For a moment, I had no idea what he was talking about. Then I remembered; his last concerto, or that’s what it should have been. The manuscript he gave me in the condemned cell. “You said not to finish it,” I told him.

“Good Lord.” He was amused. “I assumed you’d have taken no notice. Well, I’m touched. Thank you.”

“What are you doing here?” I asked him.

“I need money,” he replied, and somehow his voice contrived to lose a proportion of its honeyed charm. “And clothes, and shoes, things like that. And someone to leave a door open at night. That sort of thing.”

“I can’t,” I said.

He sighed. “You can, you know. What you mean is, you don’t want to.”

“I haven’t got any money.”

He gave me a sad look. “We’re not talking about large sums,” he said. “It’s strictly a matter of context. Enough to get me out of town and on a ship, that’s all. That’s wealth beyond the dreams of avarice.” He paused—I think it was for effect—and added, “I’m not asking for a present. I do have something to sell.”

There was a moment when my entire covering of skin went cold. I could guess. What else would he have to sell, apart from—?

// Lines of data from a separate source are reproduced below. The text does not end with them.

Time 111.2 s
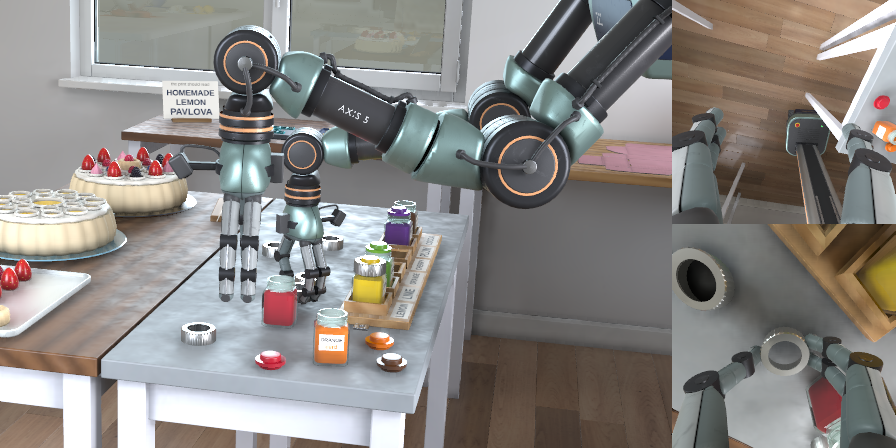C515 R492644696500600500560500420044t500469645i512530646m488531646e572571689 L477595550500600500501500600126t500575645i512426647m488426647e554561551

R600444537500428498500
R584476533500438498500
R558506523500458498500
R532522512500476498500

“Three weeks in the bloody bell tower,” he went on, and now he sounded exactly like his old self. “Nothing to do all day. Fortunately, on my second trip to the trash cans I passed an open door, some first-year, presumably, who hasn’t learned about keeping his door locked. He’d got ink, pens and half a ream of good paper. Don’t suppose he’ll make that mistake again.”

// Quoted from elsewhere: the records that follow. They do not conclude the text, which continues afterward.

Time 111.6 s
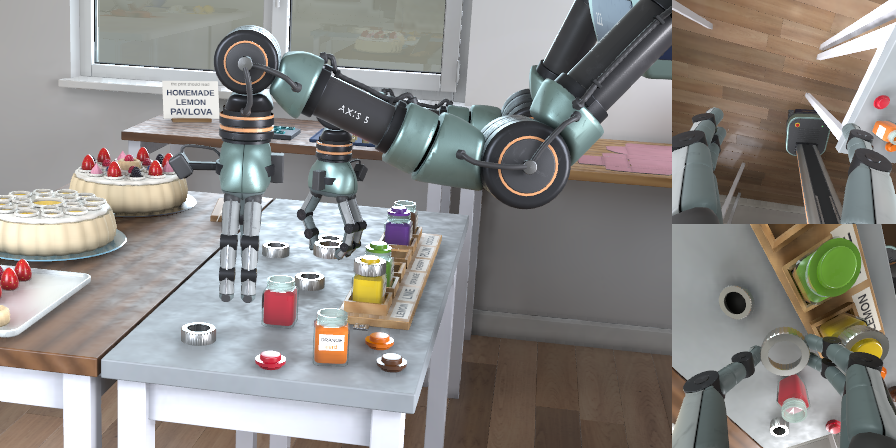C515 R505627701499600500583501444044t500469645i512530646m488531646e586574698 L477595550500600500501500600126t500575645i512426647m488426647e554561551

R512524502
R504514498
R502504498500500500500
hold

I love music. It’s been my life. Music has informed my development, given me more pleasure than I can possibly quantify or qualify; it’s also taken me from the fullers’ yard at Ap’Escatoy to the Studium, and kept me here, so far at least. Everything I am, everything I have, is because of music.

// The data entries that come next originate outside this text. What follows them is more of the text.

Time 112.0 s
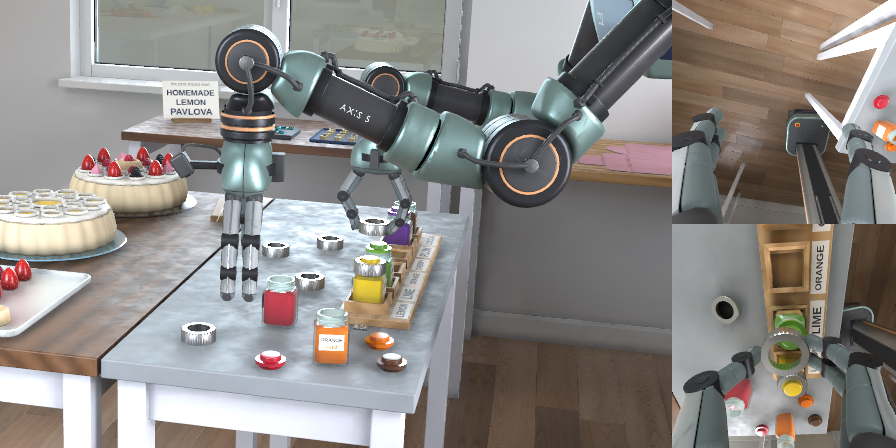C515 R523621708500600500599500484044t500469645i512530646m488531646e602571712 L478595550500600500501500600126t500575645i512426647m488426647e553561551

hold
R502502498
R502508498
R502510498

For which I am properly grateful. The unfortunate part of it is, there’s never been quite enough. Not enough music in me; never enough money. The pleasure, emotional and intellectual, is one thing. The money, however, is another. Almost enough—I’m not a luxurious sort of person, I don’t spend extravagantly, but most of it seems to go on overheads; college bills, servants’ wages, contributions to this and that fund, taxes, of course, all that sort of nonsense—but never quite enough to let me feel comfortable. I live in a constant state of anxiety about money, and inevitably that anxiety has a bad effect on my relationship with music. And the harder I try, the less the inspiration flows. When I don’t need it, when I’m relatively comfortable and the worry subsides for a while, a melody will come to me quite unexpectedly and I’ll write something really quite good. But when I’m facing a deadline, or when the bills are due and my purse is empty; when I need money, the inspiration seems to dry up completely, and all I can do is grind a little paste off the salt-block of what I’ve learned, or try and dress up something old, my own or someone else’s, and hope to God nobody notices. At times like that, I get angry with music. I even imagine—wrongly, of course—that I wish I was back in the fullers’ yard. But that’s long gone, of course. My brother and I sold it when my father died, and the money was spent years ago, so I don’t even have that to fall back on. Just music.